Em nível militar, Pitillo ressalta a importância dos tanques de guerra no conflito. "Taticamente, a guerra reabilitou a importância dos tanques, dos blindados.Se viu que o emprego de blindado ainda se faz necessário, derrubando algumas previsões de que esse tipo de arma estaria superado", disse.

Ele adiciona também a importância dos drones e dos mísseis em um conflito que ocorre no ar, no solo e no mar. "A tecnologia do drone foi dissecada e de certo modo popularizada e hoje uma série de organizações, exércitos e forças fazem uso dos drones, seja para vigilância ou seja para ataque. Isso é uma coisa curiosa. Dos russos, a gente vê um avanço muito grande na área de missilística e a força aérea russa, que em pouco tempo dominou todo o céu, conseguiu se sobrepor à força aérea ucraniana, que era uma das maiores da Europa.", afirma. "No mar, a Federação Russa, apesar de ter perdido aquele grande barco, o Moscou, que foi um grande ponto da OTAN e da Ucrânia contra a Rússia, a Rússia conseguiu reestabelecer o seu domínio a partir da Crimea e Sebastopol e manteve não só os drones da OTAN", completa.

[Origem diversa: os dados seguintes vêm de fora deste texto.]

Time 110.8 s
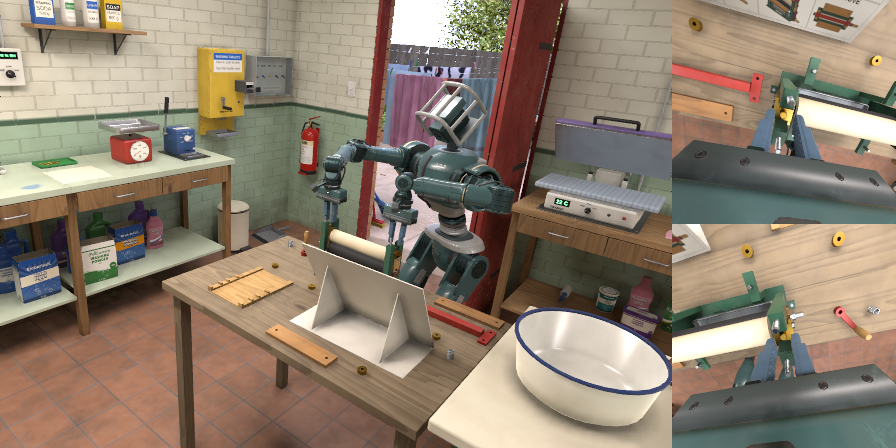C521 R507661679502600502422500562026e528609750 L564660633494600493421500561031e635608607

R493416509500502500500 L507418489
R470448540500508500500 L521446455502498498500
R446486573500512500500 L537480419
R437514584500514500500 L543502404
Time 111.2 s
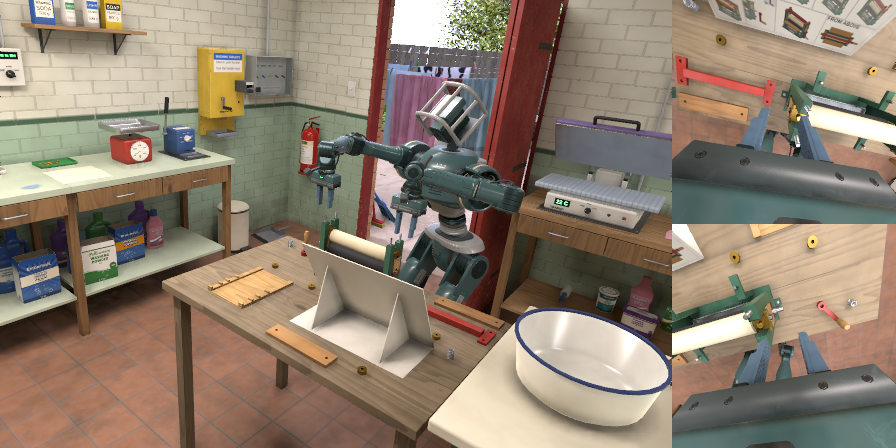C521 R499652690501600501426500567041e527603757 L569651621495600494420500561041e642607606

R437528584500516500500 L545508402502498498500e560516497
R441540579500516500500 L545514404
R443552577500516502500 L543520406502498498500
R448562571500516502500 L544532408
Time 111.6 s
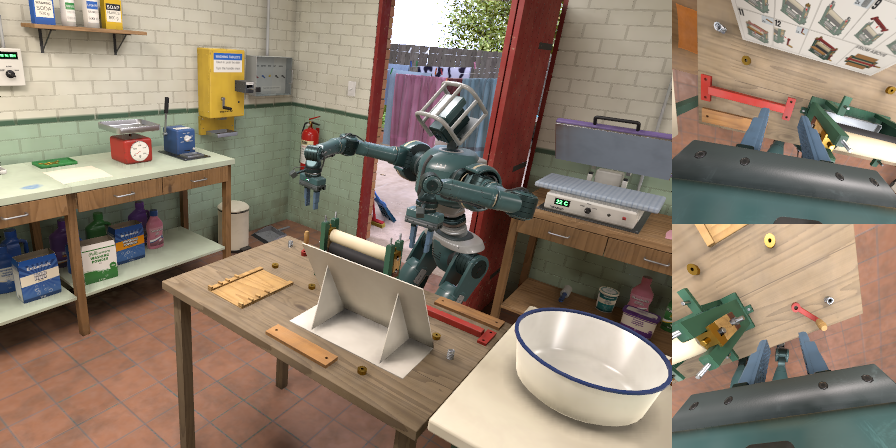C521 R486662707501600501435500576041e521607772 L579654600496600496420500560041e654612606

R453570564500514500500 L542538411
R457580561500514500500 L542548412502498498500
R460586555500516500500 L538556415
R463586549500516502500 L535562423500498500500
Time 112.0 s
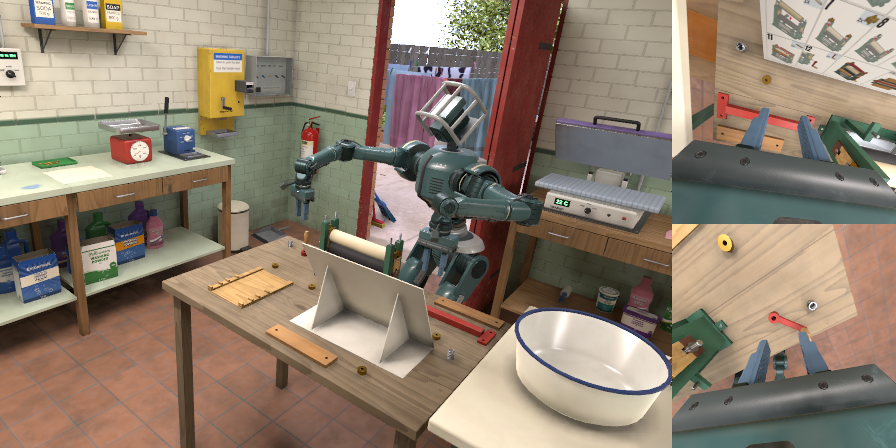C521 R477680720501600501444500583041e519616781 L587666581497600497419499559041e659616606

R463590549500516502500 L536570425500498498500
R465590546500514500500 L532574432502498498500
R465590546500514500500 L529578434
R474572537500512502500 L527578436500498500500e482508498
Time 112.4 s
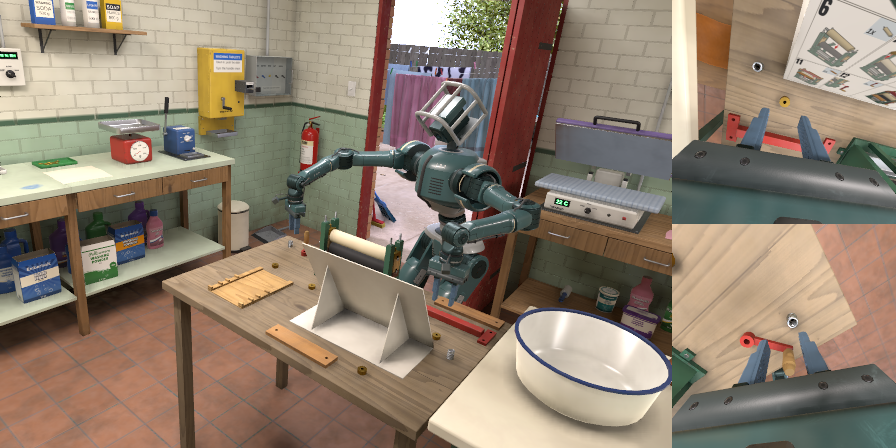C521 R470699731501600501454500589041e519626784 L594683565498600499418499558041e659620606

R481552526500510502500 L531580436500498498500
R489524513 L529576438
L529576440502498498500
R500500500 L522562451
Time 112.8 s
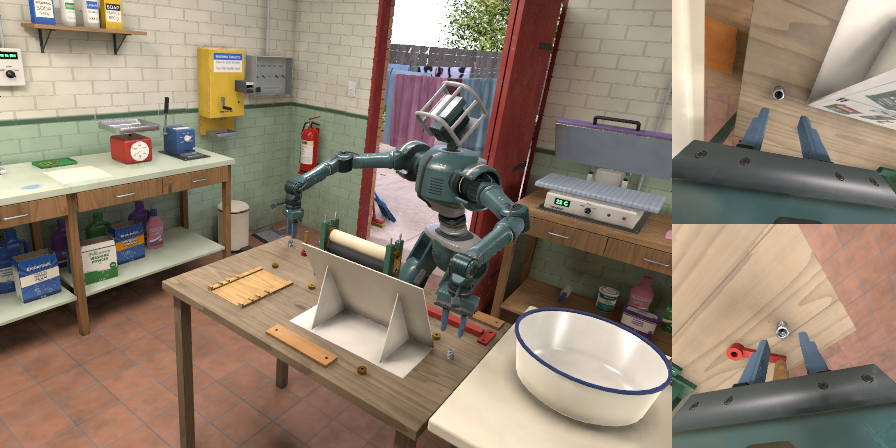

A grande batalha no ano foi a de Bakhmut, ou Artemívski, que contou com a presença do grupo Wagner, uma das incógnitas das forças russas em 2024. Falando nele...

Perspectivas para 2024

Pitillo não dá boas perspectivas para Zelensky. "A perspectiva para 2024 é sombria para o exército ucraniano. A não ser que haja uma grande virada da guerra. Os indicadores apontam para uma derrota fragorosa da Ucrânia ou até mesmo um colapso com a ruptura total da linha ucraniana", afirma.

"Essa derrota da Ucrânia pode ser uma derrota a granel, uma derrota de todos eles. E isso vai ter um efeito muito grande nos seus processos eleitorais internos, aqueles que terão, e principalmente nos Estados Unidos, já que o principal contendor do Joe Biden [Donald Trump] é uma pessoa que se mostra contrária à guerra", afirma Pitillo.

"Há um cenário adverso para esse ocidente capitalista. Não só isso, há uma força. O Sul Global tem ganhado uma força muito grande, mesmo que de maneira inorgânica", sentencia o historiador. "Há de se observar que o ano de 2024 não promete paz. Pelo contrário, ele promete ser um ano quente, de muitas tensões", diz.

E a paz? Pelo que parece, fica pra depois. "Só tem duas pessoas que podem acabar com a guerra. Vladimir Putin e Volodymyr Zelensky. O presidente Putin já mostrou que havia uma proposta de paz que o Zelensky havia, inclusive, assinado. O Zelensky, inclusive, havia concordado com a paz. E depois ele volta atrás pressionado pela OTAN", diz.

"Se o Zelensky pegar um avião em Kiev e soltar em Moscou, ele resolve a paz. Que paz é essa? Obviamente, será uma paz de compromisso. Não vai ser uma paz justa. Vai ser uma paz de compromisso. Mas também não significa que vai ser uma paz de humilhação", completa Pitillo.